Jan 13, 2016

2015 Word of the Year: Redux

A rapid redux! We just saw a story about the results of the American Dialect Society's 2015 Word of the Year vote, and a few nights ago I noticed this relevant post on the  Grammarly blog, titled, “3 Cool Ways English Evolved in 2015.”
According to the Society vote, the 2015 Word of the Year was they, used as a gender-neutral third-person singular personal pronoun. Read on for more on gender-neutral language from Grammarly.

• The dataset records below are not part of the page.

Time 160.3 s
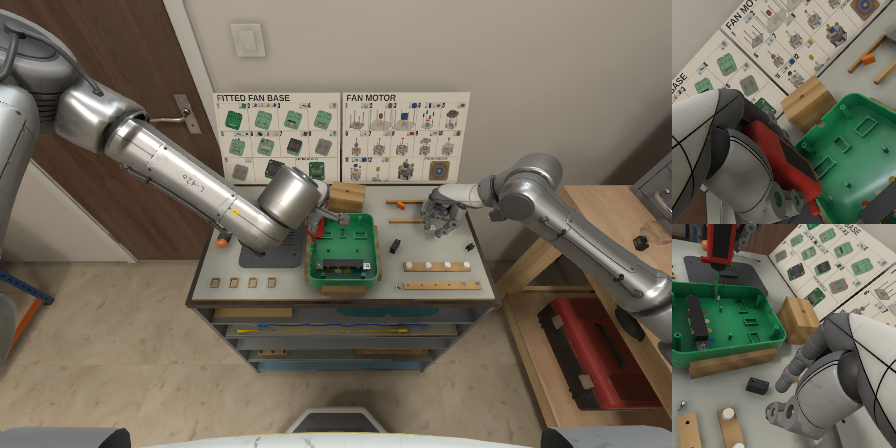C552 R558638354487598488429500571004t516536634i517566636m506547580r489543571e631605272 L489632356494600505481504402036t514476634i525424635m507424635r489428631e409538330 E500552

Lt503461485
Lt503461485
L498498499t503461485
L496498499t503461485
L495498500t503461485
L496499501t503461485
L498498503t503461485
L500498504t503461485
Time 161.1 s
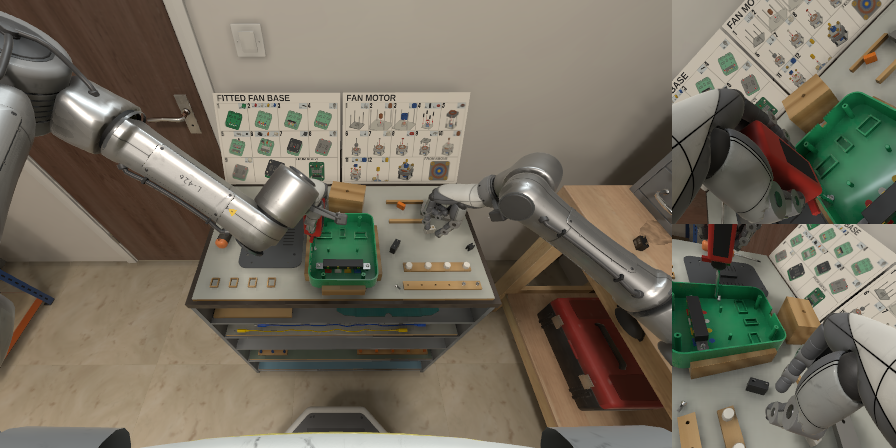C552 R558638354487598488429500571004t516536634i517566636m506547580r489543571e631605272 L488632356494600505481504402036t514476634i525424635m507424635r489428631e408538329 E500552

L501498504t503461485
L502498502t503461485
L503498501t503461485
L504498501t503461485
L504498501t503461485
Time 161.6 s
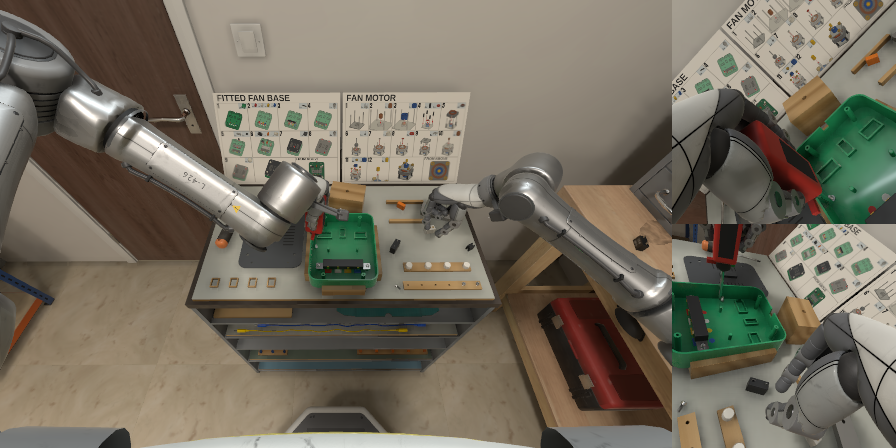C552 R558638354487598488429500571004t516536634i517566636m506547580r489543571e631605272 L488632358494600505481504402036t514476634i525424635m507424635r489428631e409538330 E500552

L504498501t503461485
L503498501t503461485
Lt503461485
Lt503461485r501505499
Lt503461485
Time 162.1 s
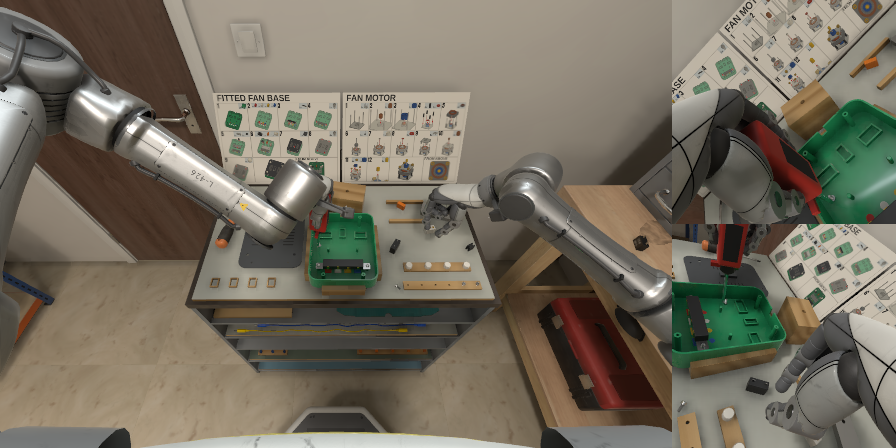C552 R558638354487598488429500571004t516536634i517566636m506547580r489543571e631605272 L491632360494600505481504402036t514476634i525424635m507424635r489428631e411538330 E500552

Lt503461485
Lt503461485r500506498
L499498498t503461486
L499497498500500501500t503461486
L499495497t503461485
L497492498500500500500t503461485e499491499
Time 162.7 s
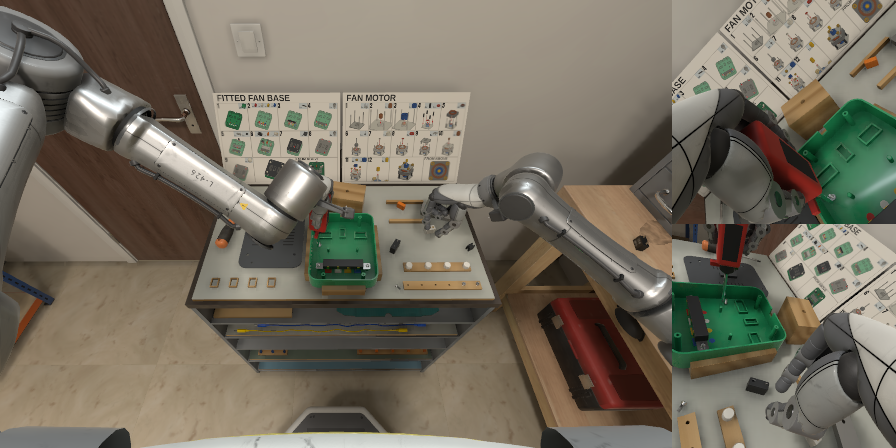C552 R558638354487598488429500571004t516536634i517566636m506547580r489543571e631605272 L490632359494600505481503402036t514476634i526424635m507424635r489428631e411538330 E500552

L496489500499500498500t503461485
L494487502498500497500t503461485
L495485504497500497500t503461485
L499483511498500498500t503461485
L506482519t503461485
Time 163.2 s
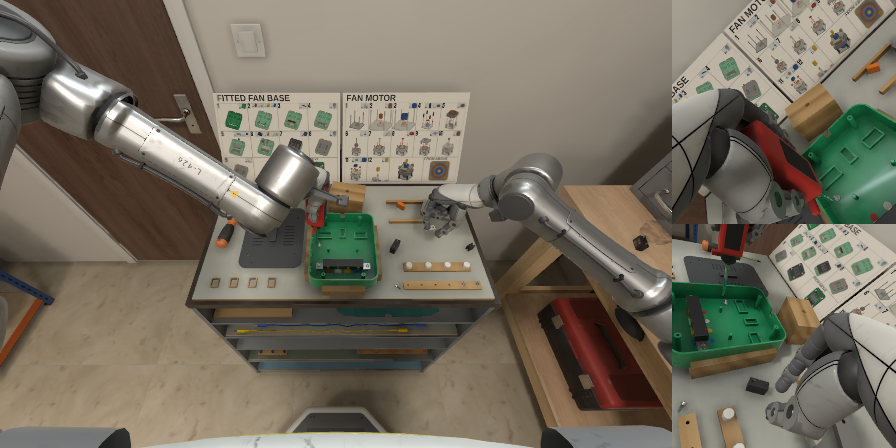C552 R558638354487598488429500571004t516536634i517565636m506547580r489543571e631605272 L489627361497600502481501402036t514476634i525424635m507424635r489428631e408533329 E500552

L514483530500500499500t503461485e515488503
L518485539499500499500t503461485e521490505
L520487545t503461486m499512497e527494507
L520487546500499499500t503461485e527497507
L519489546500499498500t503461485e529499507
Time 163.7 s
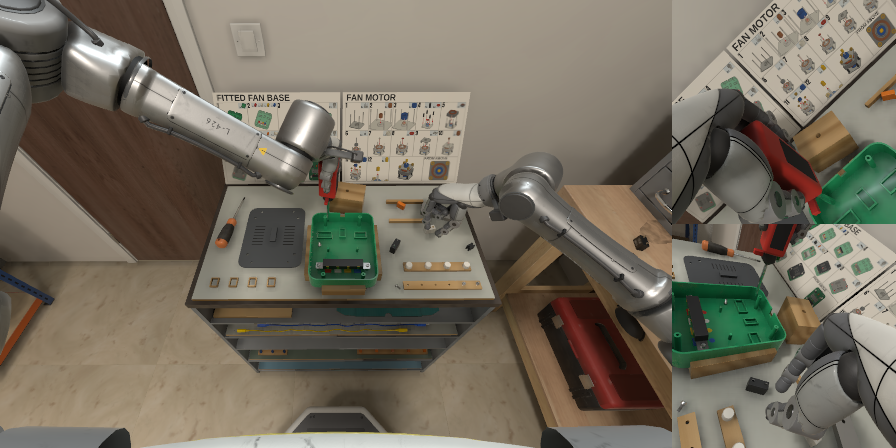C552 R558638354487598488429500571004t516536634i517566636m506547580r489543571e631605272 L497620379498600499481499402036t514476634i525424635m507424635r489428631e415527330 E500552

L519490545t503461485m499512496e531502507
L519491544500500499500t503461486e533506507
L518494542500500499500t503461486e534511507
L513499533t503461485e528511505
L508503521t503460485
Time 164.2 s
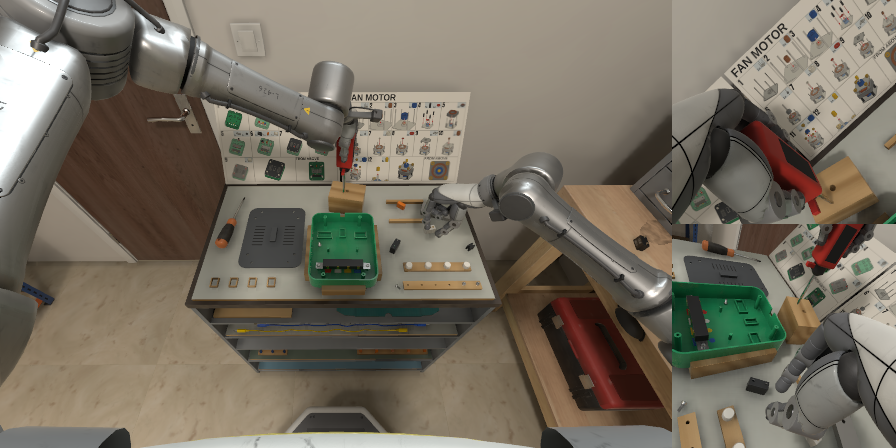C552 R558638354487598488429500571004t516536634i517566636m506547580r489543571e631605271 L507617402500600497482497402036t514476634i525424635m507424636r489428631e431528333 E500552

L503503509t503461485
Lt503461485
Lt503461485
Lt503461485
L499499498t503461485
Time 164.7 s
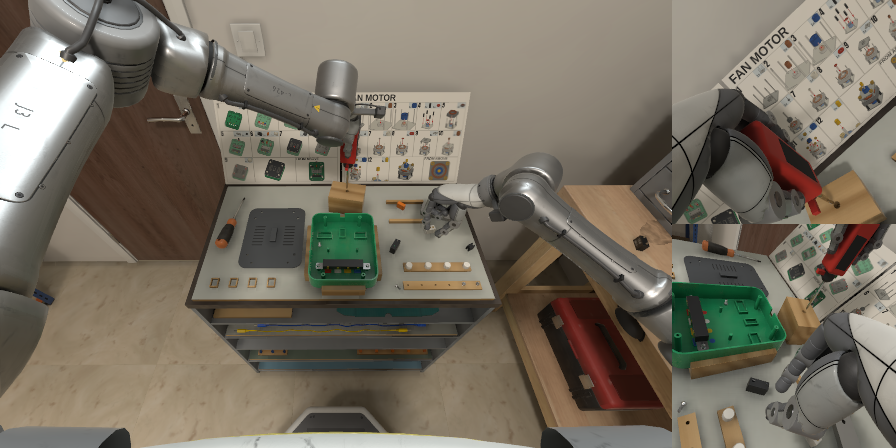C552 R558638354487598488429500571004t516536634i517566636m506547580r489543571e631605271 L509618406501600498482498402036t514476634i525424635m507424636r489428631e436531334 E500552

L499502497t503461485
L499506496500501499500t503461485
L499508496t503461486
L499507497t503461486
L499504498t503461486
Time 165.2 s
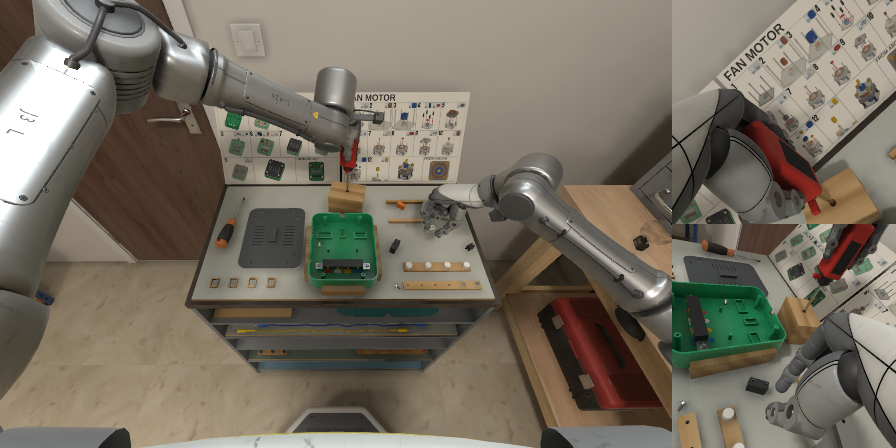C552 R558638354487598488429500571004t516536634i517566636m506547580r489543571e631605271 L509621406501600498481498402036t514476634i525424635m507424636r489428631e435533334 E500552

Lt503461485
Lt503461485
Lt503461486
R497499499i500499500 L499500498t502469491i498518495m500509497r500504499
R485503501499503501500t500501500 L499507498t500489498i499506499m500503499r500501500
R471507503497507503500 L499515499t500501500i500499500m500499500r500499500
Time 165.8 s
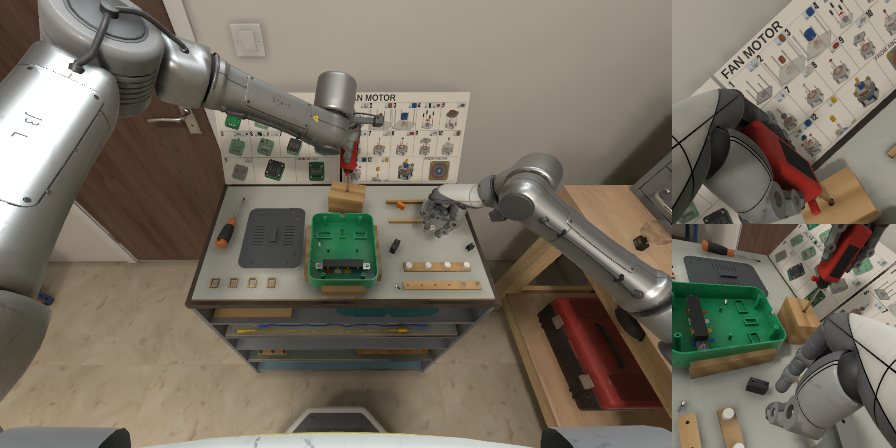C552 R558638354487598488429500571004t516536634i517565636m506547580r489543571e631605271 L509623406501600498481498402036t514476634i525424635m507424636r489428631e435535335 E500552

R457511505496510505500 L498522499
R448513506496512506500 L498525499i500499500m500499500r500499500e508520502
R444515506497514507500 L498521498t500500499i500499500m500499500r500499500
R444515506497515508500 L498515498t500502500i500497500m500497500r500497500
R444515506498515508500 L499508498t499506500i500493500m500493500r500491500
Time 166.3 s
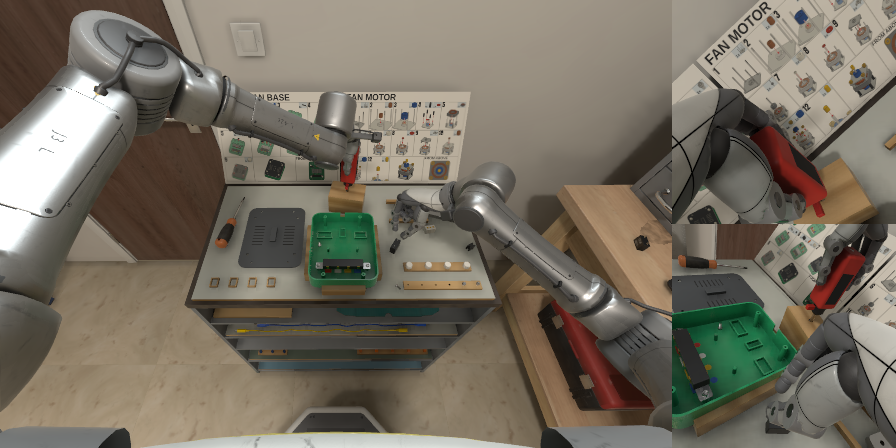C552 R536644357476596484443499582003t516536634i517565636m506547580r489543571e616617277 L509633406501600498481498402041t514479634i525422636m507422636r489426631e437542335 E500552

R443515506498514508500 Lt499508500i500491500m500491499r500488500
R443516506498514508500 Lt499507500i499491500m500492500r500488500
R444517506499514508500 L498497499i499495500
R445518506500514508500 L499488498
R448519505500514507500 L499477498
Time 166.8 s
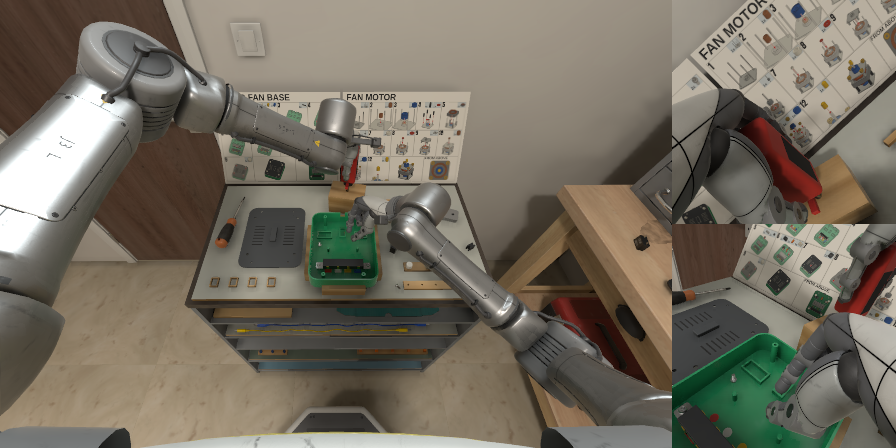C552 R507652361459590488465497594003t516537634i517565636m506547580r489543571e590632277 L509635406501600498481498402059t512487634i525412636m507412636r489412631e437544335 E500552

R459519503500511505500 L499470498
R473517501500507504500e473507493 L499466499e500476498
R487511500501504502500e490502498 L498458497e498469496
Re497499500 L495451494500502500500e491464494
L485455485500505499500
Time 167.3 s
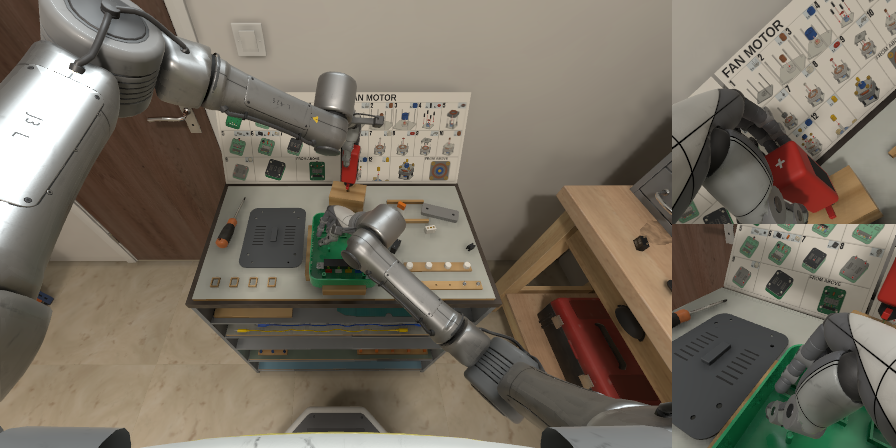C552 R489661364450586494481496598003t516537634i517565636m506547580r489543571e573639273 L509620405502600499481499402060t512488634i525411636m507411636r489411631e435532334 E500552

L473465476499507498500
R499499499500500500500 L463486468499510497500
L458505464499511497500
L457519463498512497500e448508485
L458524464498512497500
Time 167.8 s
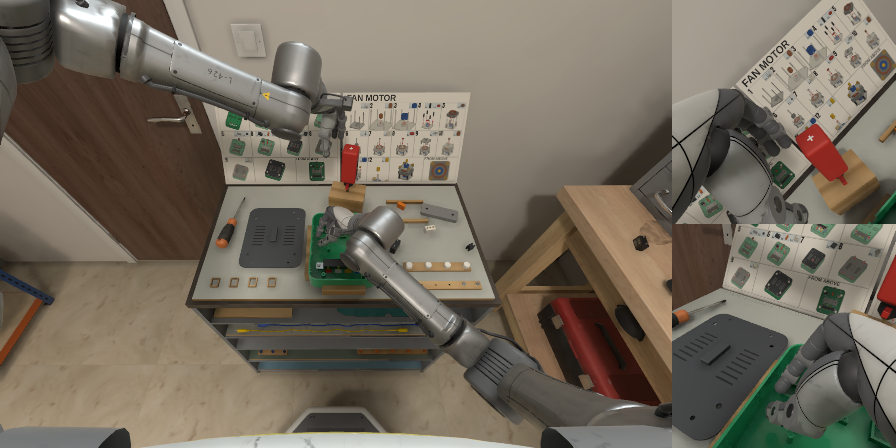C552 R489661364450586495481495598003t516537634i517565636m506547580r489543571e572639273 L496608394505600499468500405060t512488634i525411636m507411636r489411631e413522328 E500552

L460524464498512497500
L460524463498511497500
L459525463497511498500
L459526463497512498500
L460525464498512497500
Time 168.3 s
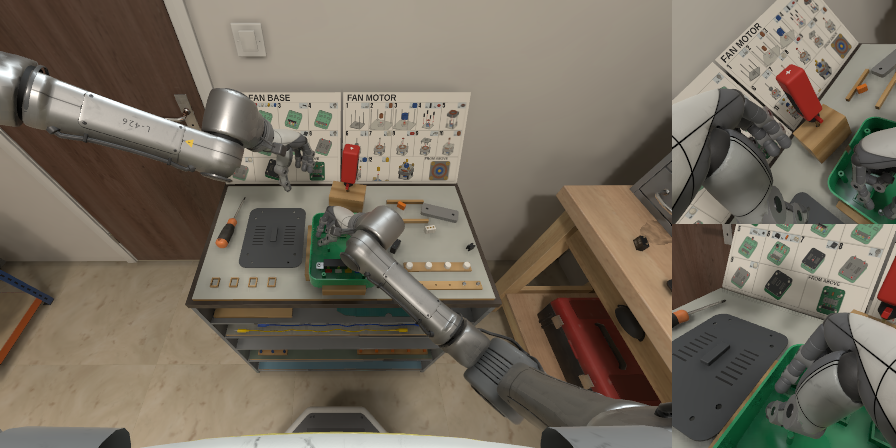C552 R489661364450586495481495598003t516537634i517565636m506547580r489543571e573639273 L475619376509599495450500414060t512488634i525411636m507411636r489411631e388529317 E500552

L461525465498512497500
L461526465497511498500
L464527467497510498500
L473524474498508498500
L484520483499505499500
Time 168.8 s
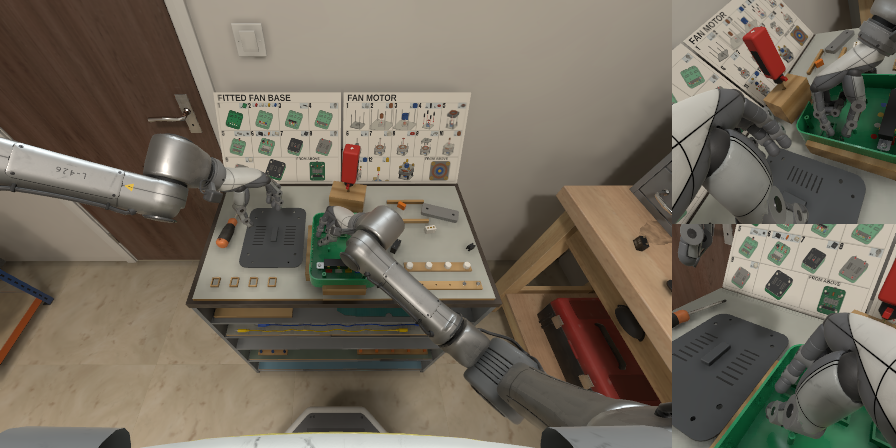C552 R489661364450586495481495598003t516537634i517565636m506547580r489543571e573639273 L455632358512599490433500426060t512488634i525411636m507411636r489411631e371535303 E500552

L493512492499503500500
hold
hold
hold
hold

Trend 1 - Portmanteau, or word mashups
In 2015 the portmanteau officially arrived. Lewis Carroll coined it  to mean a suitcase with two compartments, as described in the original Grammarly source article. Grammarly says, “Portmanteaus are nothing new, but lately they’re ‘spiviralling’ out of control. That’s a new one right there; we can’t break their stride.”
Portmanteau is now used to describe two words merged into one, creating a new, unique meaning. It’s also known as a word blend, and many are already in common use. Brunch, motel, workaholic.
Lewis Carroll used his created word type in Through the Looking Glass in 1871, in his poem “Jabberwocky.” When Alice is confused by the poem’s seemingly-nonsensical wording, Humpty Dumpty explains a word in the poem’s first line.
"Well, 'slithy' means 'lithe' and 'slimy'."
('Twas brillig, and the slithy toves / did gyre and gimble in the wabe.")
Grammarly also notes that word mashups are a trend of recent years, including business buzzwords (oh, my favorite - not!) like guesstimate and phablet.
What about people who text while walking? Pedtextrians (pedestrians + texters), or wexters(walkers + texters)? I like the suggestion to Oxford Dictionaries: moblivious (mobile + oblivious). (My spell checker is really hating this post!)
In December, Oxford added twitterati (Twitter + literati). Celebrity names and couples are commonly blended, such as Brangelina and KStew and RPat.
A Twitterati even posted a portmanteau:
Trend 2 - Mx., a gender-neutral honorific
The new honorific Mx. (pronounced “mix”) is being added to the traditional Mr., Mrs., Miss, and Ms. It’s been used in the New York Times, and added to dictionary .com and OED. The title has been adopted by transgender individuals, non-binary people, or those who don’t wish to reveal their gender.
According to Jonathan Dent, OED assistant editor, the honorific first appeared in the American magazine Single Parent in 1977. At that time, Ms. was entering the mainstream. The Royal Bank of Scotland took an early lead in adding Mx. to its forms.
Trend 3 - Delicious words
Food is trending now: the way we eat, what we eat, where it comes from, and who it comes from. The internet is key in these trends, as food bloggers and foodies find each other on social media.
Food blogger Josh Friedland has compiled a dictionary called Eatymology: The Dictionary of Modern Gastronomy. Oxford Dictionary named locavore - someone who eats only locally sourced food - as its word of the year in 2007, but it’s only been included in OED in December 2015. [How often do they update OED? Does anyone here know? I don’t have it.]
Also added to Oxford Dictionaries in 2015 are wine o’clock and beer o’clock - when a person decides it’s time for one of the libations. So it doesn’t have to be five o’clock somewhere anymore.
In honor of one of my favorite musicians, David Bowie, I'm including some music which seems fitting for the topic of language evolution: "Changes," and "Under Pressure" (together with the late great Freddie Mercury). RIP, David.